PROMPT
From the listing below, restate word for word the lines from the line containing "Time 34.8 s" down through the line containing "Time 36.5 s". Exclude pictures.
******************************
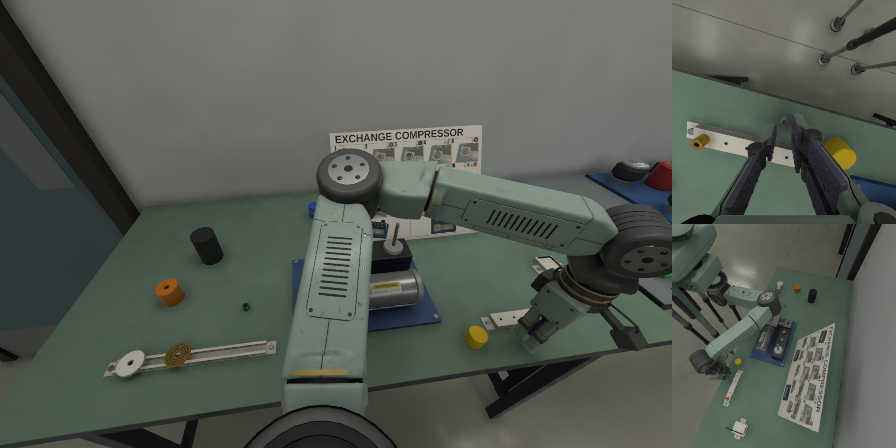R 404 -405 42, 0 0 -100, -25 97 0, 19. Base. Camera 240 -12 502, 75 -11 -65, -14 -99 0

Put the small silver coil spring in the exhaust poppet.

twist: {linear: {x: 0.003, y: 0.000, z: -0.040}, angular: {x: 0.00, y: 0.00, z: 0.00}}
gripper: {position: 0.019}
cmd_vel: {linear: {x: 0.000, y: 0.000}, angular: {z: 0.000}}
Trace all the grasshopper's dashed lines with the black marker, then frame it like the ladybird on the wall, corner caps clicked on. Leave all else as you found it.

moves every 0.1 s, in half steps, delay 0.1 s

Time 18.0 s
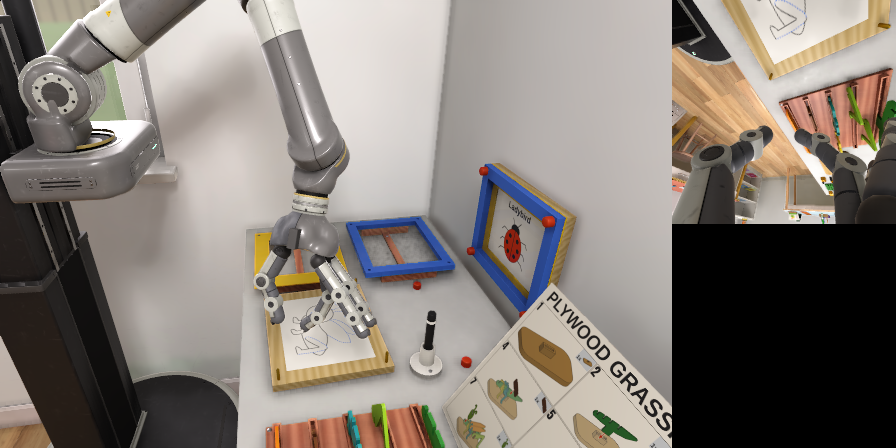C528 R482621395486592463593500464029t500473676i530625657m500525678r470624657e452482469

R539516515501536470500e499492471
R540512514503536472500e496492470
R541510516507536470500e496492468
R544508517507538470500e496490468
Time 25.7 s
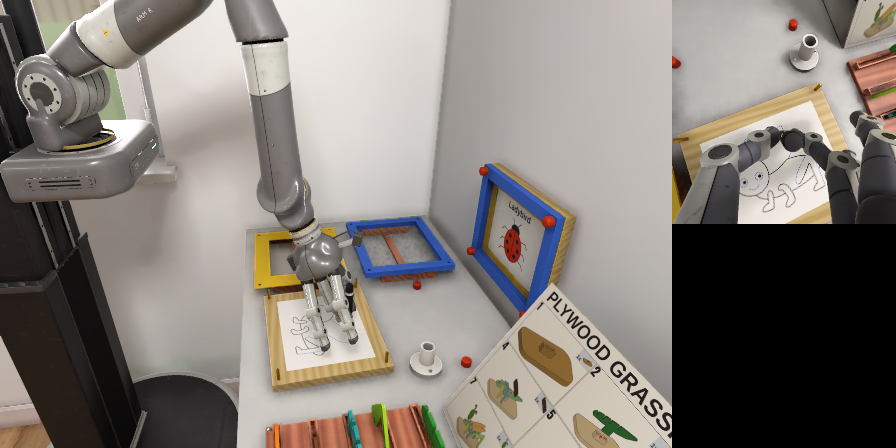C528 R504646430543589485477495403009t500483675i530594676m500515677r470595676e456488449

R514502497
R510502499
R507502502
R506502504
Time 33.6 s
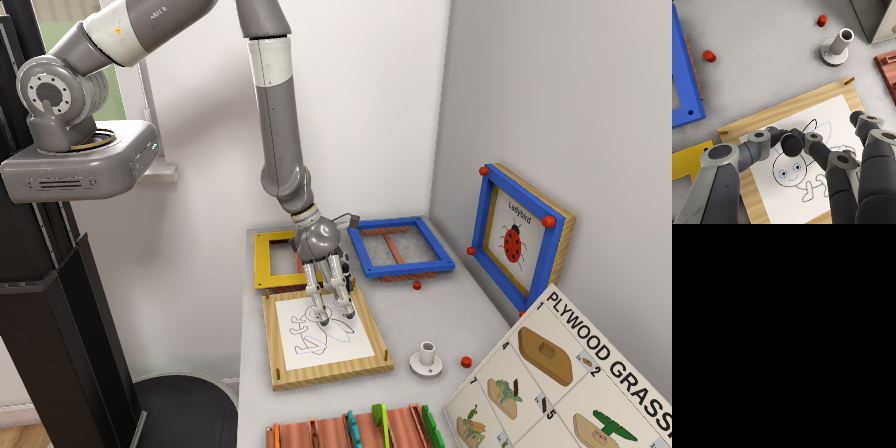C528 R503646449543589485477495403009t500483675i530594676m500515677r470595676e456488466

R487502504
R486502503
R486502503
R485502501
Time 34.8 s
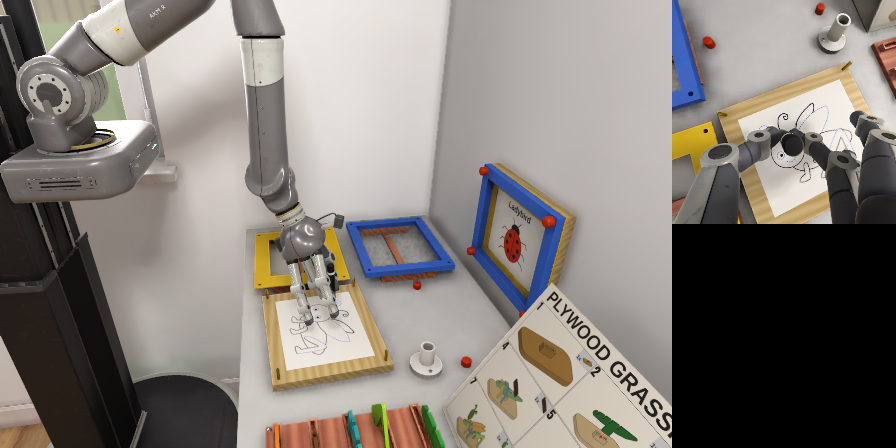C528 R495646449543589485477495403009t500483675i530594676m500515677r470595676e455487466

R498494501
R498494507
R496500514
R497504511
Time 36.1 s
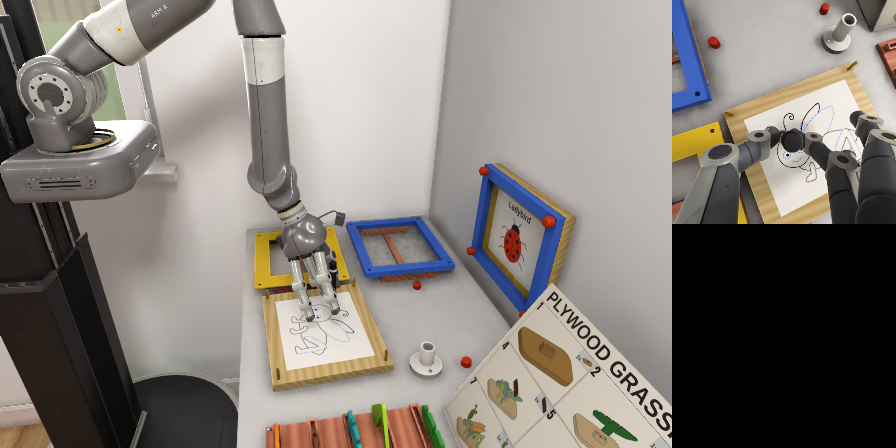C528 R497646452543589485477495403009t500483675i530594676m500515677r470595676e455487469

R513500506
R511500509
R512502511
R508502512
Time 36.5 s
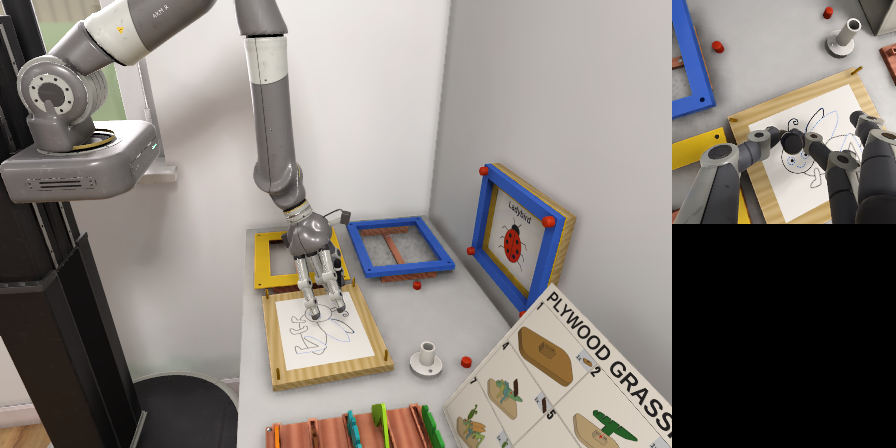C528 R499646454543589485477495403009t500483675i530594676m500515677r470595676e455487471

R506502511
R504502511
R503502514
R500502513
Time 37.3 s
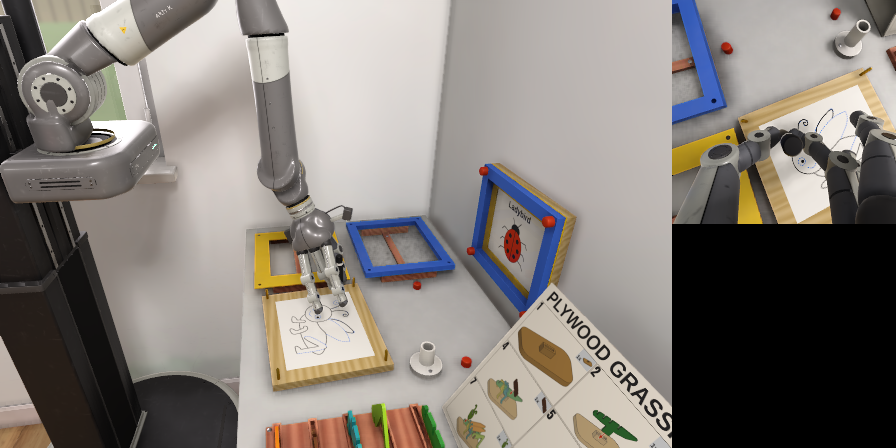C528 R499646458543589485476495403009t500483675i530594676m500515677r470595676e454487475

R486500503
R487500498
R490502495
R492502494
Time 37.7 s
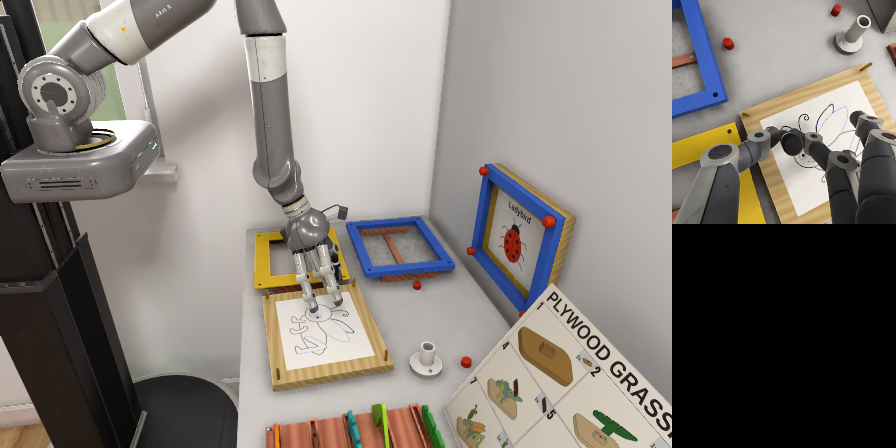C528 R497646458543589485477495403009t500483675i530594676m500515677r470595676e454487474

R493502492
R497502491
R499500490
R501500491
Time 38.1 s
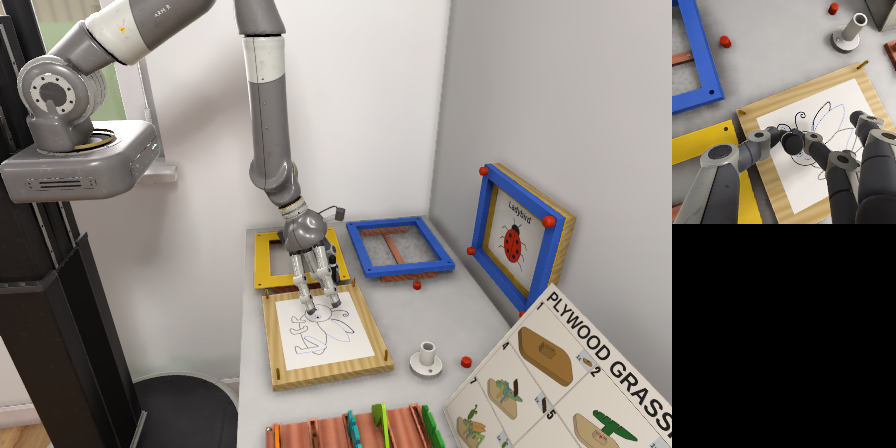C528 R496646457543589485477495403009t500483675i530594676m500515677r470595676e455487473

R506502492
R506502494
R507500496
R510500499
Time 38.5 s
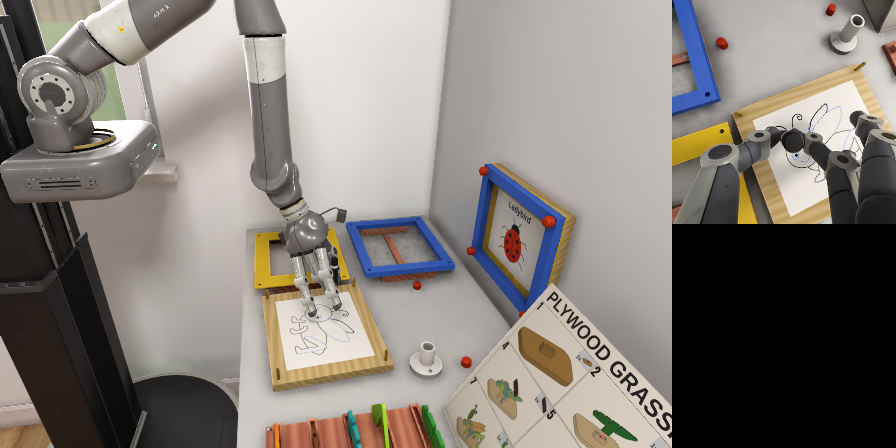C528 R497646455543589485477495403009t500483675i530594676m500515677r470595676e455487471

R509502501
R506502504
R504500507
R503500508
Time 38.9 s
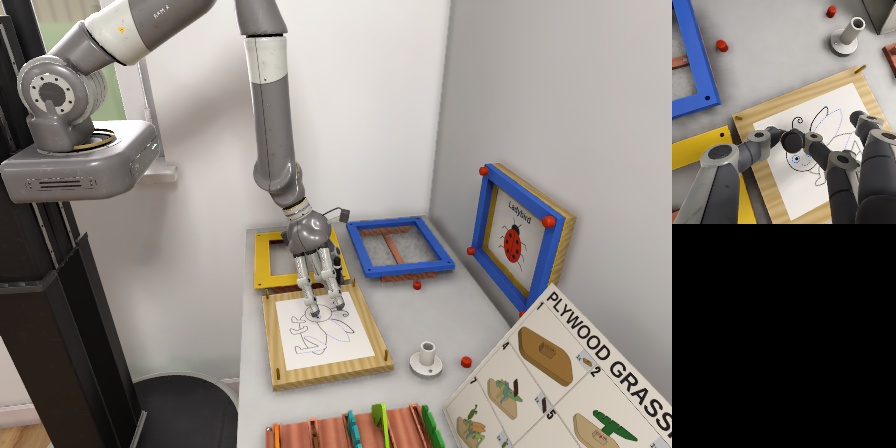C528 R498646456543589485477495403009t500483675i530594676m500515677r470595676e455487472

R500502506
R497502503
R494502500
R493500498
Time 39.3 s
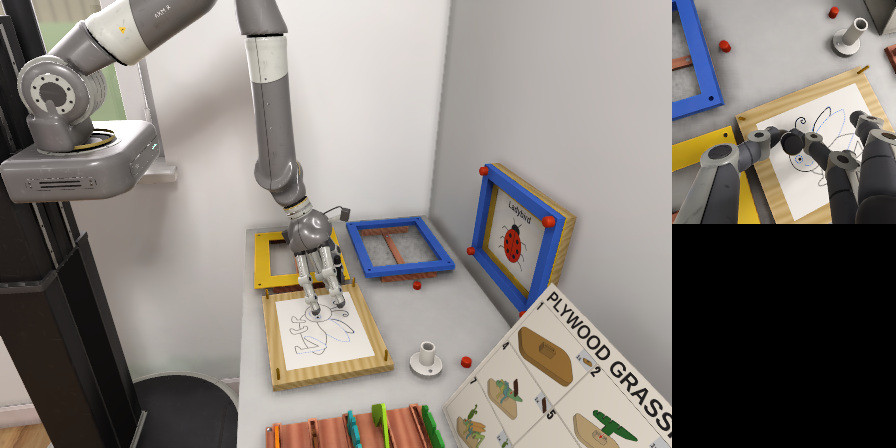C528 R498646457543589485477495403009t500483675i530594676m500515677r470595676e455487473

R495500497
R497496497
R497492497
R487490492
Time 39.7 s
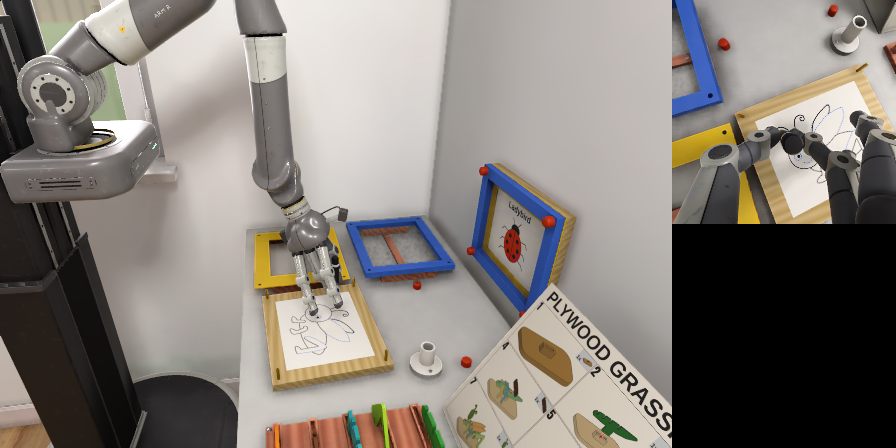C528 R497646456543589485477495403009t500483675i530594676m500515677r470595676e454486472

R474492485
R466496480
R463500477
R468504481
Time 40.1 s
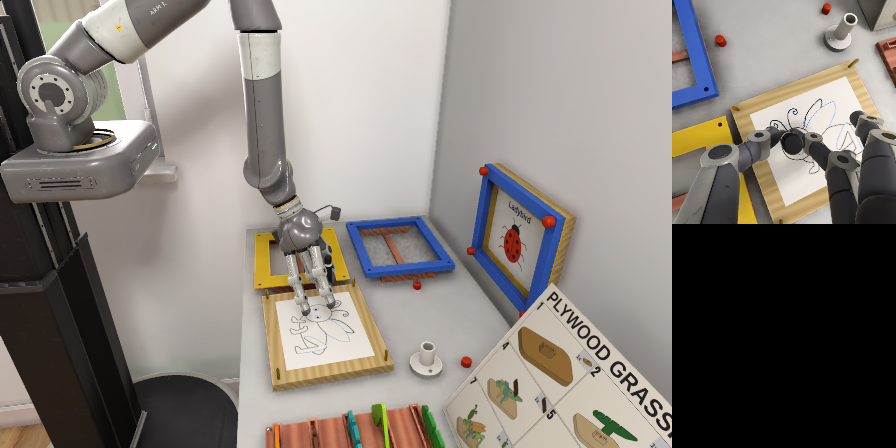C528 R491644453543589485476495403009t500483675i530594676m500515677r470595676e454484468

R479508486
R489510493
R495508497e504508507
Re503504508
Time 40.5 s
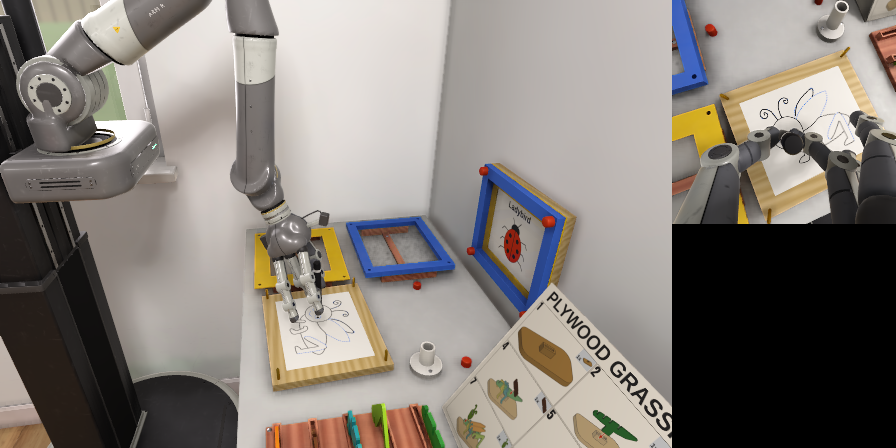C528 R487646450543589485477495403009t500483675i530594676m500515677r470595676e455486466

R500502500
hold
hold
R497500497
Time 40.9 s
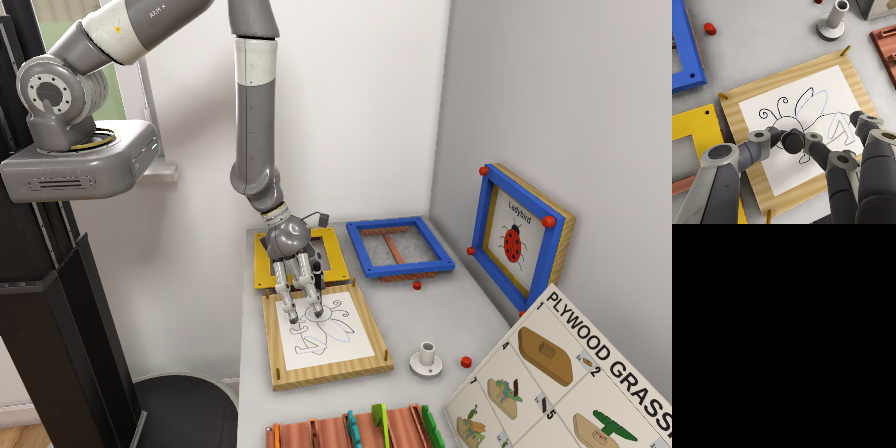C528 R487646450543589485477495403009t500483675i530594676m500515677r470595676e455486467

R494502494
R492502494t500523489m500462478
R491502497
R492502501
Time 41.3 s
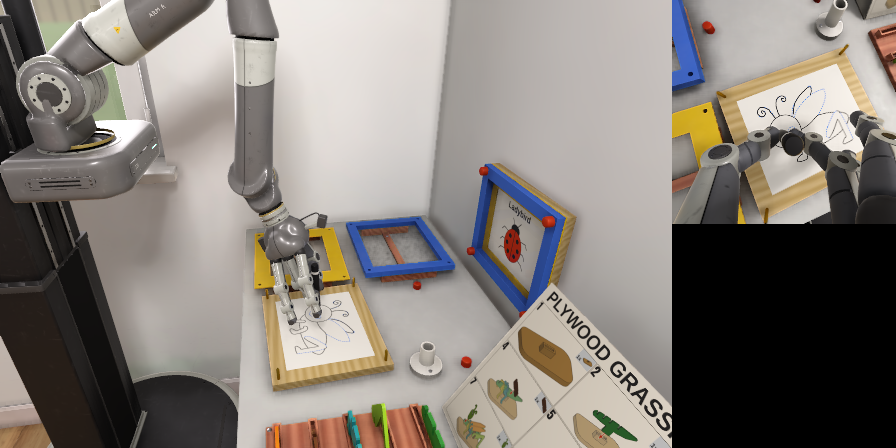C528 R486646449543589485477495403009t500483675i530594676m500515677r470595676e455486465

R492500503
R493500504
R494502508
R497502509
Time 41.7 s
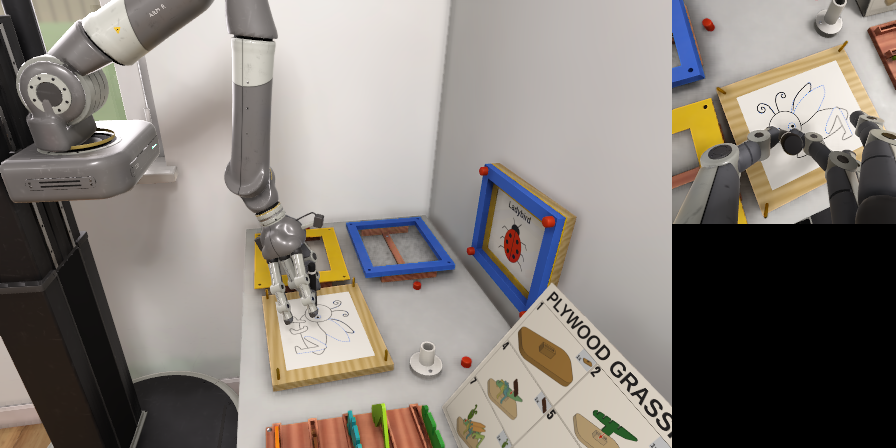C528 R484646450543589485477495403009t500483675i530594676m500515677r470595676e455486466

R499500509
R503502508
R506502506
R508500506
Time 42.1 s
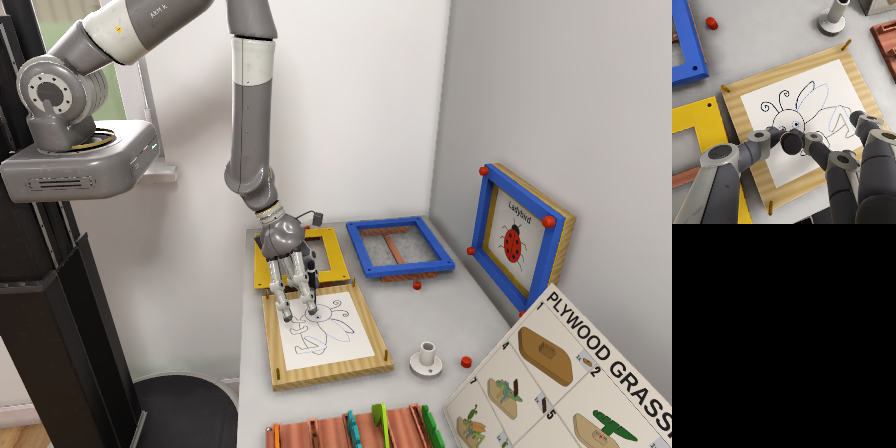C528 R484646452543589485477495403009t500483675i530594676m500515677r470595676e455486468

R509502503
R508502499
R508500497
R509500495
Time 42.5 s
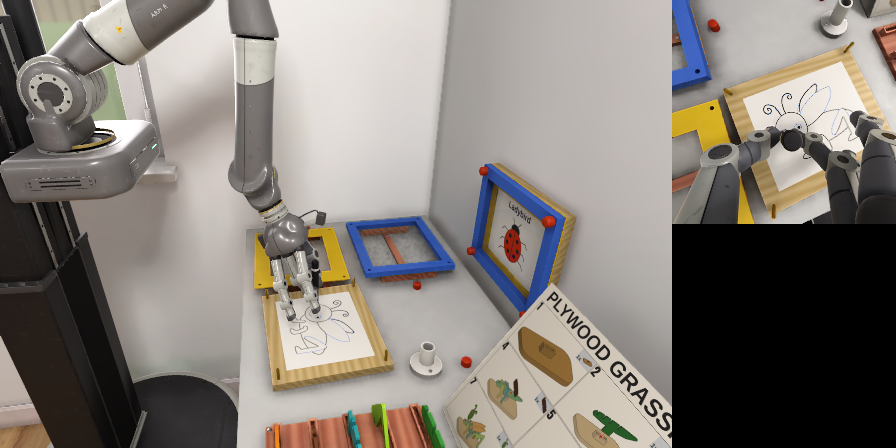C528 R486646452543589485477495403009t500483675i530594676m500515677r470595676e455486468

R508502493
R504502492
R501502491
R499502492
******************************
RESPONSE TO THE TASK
Time 34.8 s
C528 R495646449543589485477495403009t500483675i530594676m500515677r470595676e455487466

R498494501
R498494507
R496500514
R497504511
Time 36.1 s
C528 R497646452543589485477495403009t500483675i530594676m500515677r470595676e455487469

R513500506
R511500509
R512502511
R508502512
Time 36.5 s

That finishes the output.